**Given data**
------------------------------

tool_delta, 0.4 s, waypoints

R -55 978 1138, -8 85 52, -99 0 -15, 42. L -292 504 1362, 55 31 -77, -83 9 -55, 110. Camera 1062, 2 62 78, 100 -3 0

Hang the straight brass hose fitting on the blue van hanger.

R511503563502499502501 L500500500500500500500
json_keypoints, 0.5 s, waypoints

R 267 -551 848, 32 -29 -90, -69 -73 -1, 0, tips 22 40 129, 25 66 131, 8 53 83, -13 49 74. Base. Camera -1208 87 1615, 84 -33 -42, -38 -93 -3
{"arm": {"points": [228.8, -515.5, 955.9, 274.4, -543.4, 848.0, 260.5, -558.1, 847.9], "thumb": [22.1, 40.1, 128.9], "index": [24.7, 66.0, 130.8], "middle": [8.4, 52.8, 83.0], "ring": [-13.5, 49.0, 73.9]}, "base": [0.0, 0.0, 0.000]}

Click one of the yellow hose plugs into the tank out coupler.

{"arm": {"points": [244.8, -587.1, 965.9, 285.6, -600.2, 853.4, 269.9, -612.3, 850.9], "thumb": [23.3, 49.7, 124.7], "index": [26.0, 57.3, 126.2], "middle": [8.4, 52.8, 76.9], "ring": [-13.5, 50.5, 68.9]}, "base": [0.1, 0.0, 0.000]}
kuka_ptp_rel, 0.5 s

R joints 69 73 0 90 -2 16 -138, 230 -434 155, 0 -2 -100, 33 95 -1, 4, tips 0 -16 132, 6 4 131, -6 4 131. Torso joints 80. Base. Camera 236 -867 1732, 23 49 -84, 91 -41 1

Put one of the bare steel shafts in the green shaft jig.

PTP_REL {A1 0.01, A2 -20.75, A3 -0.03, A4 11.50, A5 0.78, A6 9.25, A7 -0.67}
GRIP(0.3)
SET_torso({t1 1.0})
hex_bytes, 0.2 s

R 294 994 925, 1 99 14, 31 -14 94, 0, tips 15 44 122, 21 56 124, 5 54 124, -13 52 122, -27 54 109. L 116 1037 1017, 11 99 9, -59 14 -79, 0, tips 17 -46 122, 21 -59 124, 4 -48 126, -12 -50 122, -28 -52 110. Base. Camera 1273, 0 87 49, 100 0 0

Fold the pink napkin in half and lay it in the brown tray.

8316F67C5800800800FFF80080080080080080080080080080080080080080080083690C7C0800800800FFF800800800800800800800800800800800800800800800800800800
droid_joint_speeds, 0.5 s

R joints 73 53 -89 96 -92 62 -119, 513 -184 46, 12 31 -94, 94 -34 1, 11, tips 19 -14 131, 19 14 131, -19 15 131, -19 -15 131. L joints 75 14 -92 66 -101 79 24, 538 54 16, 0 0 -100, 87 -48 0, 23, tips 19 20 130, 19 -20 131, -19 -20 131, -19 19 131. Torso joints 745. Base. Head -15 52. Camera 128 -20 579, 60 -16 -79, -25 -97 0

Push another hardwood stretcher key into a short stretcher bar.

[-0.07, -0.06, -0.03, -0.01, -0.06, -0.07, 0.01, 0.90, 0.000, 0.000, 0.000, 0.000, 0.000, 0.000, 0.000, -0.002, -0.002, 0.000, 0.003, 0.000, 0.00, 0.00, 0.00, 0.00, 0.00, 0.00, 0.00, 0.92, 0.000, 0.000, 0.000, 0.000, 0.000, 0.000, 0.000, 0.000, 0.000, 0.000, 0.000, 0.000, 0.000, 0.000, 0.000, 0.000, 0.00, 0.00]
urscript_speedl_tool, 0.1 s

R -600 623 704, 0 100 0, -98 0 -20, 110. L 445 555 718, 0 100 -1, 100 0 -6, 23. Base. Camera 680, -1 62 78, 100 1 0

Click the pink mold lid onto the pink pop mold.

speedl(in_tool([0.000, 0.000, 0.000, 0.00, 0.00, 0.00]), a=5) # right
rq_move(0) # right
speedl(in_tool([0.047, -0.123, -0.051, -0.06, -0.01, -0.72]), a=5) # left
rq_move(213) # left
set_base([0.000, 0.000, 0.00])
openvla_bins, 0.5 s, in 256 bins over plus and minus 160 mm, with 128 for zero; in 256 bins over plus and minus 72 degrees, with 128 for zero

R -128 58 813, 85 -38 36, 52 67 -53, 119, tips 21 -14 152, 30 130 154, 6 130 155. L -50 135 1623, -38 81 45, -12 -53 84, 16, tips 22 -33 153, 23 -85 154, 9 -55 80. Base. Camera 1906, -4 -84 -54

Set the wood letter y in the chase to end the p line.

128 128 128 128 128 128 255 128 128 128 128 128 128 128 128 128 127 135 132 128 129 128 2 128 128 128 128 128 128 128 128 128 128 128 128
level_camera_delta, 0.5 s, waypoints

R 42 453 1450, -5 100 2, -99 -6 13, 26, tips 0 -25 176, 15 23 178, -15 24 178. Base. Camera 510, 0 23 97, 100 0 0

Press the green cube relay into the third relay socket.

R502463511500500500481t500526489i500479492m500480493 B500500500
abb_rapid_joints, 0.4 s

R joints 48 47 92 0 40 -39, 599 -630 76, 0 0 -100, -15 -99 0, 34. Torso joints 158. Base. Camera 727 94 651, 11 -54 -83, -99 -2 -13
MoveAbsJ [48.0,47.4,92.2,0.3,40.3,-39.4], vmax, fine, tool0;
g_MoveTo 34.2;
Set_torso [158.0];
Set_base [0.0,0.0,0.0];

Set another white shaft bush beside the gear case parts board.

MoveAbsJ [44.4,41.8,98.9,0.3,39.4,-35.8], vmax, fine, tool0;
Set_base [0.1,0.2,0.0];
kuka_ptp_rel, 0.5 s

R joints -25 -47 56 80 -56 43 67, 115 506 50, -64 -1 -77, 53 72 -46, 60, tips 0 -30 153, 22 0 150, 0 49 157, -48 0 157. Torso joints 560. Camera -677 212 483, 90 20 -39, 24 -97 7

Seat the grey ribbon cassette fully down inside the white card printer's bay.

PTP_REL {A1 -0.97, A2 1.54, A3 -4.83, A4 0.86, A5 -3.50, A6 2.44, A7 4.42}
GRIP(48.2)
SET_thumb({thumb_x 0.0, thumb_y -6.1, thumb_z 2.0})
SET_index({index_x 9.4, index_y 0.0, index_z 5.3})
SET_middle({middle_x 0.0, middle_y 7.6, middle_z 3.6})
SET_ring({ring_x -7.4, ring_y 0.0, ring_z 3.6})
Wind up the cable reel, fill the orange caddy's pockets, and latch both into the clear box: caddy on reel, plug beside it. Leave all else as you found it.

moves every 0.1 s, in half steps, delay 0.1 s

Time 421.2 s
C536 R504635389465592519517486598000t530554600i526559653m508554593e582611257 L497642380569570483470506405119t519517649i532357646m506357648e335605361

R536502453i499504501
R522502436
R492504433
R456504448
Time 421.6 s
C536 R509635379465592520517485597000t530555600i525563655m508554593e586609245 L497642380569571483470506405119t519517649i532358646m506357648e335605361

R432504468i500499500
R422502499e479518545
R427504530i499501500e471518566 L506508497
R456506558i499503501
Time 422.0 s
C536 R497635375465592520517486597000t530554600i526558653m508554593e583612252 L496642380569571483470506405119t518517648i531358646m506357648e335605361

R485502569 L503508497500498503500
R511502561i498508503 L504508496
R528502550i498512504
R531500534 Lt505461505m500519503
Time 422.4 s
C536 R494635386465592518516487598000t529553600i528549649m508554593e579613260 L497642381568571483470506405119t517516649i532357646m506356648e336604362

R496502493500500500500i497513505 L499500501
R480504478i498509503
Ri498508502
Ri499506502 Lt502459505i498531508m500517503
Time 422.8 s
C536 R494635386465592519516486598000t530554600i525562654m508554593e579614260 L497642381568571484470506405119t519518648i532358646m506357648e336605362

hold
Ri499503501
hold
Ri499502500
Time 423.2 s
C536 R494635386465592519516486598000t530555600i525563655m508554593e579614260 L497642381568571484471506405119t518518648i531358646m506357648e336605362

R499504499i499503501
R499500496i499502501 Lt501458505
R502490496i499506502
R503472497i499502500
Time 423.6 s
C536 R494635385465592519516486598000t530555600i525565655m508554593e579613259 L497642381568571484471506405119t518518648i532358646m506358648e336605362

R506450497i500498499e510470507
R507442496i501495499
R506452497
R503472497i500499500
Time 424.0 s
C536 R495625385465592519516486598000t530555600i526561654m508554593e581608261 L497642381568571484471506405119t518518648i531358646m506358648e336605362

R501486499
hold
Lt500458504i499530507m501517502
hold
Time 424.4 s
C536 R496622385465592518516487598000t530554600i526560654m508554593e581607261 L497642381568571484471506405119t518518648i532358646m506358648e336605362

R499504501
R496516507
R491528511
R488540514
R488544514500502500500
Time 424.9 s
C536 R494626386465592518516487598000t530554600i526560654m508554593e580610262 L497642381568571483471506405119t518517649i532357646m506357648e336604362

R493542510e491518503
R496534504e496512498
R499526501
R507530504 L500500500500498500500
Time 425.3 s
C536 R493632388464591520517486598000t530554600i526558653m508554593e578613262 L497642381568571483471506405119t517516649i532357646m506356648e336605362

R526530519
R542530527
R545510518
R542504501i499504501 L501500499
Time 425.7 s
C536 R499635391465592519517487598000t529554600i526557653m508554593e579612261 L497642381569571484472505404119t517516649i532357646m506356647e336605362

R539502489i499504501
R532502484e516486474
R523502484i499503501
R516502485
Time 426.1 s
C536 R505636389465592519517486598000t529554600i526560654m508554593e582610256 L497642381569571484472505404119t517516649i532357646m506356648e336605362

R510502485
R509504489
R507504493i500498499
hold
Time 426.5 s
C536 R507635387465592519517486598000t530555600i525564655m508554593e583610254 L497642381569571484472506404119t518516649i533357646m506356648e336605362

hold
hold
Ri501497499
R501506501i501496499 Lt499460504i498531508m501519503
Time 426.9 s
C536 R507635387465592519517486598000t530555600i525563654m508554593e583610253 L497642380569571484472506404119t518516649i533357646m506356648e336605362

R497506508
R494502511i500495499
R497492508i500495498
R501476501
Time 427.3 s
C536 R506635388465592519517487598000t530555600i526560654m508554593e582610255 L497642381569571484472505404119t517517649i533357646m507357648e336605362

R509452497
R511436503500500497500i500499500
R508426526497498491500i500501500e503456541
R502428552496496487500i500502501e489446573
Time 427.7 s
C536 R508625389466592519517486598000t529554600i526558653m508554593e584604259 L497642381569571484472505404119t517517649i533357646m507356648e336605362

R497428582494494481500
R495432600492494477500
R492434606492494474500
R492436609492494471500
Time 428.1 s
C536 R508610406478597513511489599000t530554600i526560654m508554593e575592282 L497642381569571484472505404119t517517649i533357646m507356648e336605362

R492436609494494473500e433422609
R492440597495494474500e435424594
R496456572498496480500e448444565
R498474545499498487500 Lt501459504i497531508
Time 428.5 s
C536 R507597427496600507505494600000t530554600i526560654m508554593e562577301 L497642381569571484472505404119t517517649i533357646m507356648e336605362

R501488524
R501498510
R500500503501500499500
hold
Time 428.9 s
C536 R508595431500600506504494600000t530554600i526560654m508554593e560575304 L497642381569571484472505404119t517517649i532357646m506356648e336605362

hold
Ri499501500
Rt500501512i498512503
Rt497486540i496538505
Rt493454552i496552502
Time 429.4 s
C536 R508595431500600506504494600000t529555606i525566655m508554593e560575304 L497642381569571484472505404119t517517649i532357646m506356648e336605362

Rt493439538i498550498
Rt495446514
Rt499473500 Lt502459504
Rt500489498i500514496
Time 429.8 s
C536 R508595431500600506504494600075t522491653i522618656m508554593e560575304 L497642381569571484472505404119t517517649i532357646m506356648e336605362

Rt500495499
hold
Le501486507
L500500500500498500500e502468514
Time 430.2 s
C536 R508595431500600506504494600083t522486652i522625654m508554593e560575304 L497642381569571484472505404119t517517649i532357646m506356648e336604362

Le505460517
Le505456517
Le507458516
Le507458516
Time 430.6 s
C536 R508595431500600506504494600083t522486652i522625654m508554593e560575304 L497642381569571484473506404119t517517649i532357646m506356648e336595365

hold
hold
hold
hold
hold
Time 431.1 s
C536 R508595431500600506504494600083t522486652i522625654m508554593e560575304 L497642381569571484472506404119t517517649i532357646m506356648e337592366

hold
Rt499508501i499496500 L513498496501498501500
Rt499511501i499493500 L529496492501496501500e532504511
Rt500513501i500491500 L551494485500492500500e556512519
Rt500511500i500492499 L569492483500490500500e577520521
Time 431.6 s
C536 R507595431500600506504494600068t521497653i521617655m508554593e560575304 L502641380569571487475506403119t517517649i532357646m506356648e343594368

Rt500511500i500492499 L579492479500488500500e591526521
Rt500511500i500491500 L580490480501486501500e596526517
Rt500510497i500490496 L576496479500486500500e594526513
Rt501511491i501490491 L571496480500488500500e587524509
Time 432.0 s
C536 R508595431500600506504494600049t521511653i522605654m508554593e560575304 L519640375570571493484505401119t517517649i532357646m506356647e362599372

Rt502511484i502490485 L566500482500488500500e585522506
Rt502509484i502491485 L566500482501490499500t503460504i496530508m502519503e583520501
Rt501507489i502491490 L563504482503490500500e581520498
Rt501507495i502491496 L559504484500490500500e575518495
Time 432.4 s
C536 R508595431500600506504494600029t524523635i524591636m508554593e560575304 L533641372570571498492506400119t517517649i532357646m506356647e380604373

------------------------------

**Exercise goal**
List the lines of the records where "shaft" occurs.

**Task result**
Put one of the bare steel shafts in the green shaft jig.
Set another white shaft bush beside the gear case parts board.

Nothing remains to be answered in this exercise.